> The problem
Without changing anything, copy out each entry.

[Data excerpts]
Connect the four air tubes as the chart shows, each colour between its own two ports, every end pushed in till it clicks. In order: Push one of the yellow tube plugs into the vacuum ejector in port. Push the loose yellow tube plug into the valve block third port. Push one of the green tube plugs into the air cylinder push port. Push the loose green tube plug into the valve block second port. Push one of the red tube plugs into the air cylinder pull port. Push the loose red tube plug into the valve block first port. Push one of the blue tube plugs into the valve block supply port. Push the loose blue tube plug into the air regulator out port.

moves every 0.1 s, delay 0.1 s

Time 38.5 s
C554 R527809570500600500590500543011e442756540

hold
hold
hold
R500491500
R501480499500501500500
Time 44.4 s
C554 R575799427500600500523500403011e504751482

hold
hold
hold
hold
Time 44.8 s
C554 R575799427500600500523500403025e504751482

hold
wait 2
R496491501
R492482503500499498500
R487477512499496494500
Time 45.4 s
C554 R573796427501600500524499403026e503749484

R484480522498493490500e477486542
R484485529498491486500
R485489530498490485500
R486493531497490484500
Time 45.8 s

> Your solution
Connect the four air tubes as the chart shows, each colour between its own two ports, every end pushed in till it clicks. In order: Push one of the yellow tube plugs into the vacuum ejector in port. Push the loose yellow tube plug into the valve block third port. Push one of the green tube plugs into the air cylinder push port. Push the loose green tube plug into the valve block second port. Push one of the red tube plugs into the air cylinder pull port. Push the loose red tube plug into the valve block first port. Push one of the blue tube plugs into the valve block supply port. Push the loose blue tube plug into the air regulator out port.

moves every 0.1 s, delay 0.1 s

Time 38.5 s
C554 R527809570500600500590500543011e442756540

hold
hold
hold
R500491500
R501480499500501500500
Time 44.4 s
C554 R575799427500600500523500403011e504751482

hold
hold
hold
hold
Time 44.8 s
C554 R575799427500600500523500403025e504751482

hold
wait 2
R496491501
R492482503500499498500
R487477512499496494500
Time 45.4 s
C554 R573796427501600500524499403026e503749484

R484480522498493490500e477486542
R484485529498491486500
R485489530498490485500
R486493531497490484500
Time 45.8 s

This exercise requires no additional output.